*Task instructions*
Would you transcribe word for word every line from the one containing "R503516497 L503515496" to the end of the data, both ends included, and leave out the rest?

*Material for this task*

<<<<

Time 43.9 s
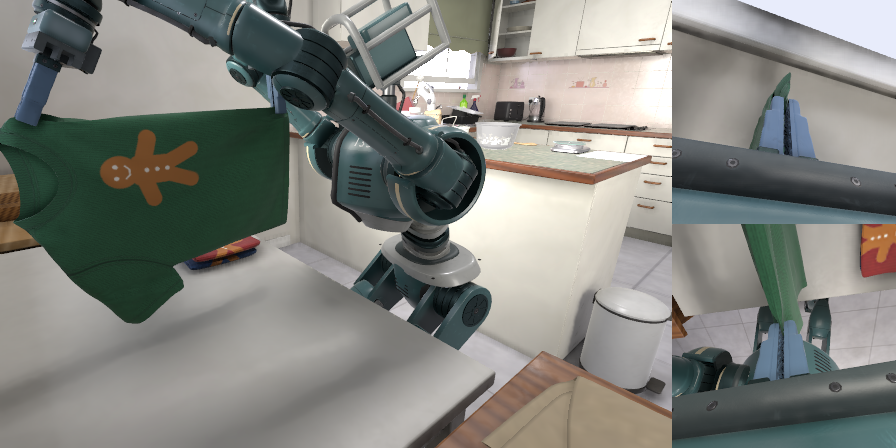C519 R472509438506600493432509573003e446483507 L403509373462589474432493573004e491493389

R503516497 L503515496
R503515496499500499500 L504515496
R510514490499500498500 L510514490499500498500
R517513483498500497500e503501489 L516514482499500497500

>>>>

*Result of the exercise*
R503516497 L503515496
R503515496499500499500 L504515496
R510514490499500498500 L510514490499500498500
R517513483498500497500e503501489 L516514482499500497500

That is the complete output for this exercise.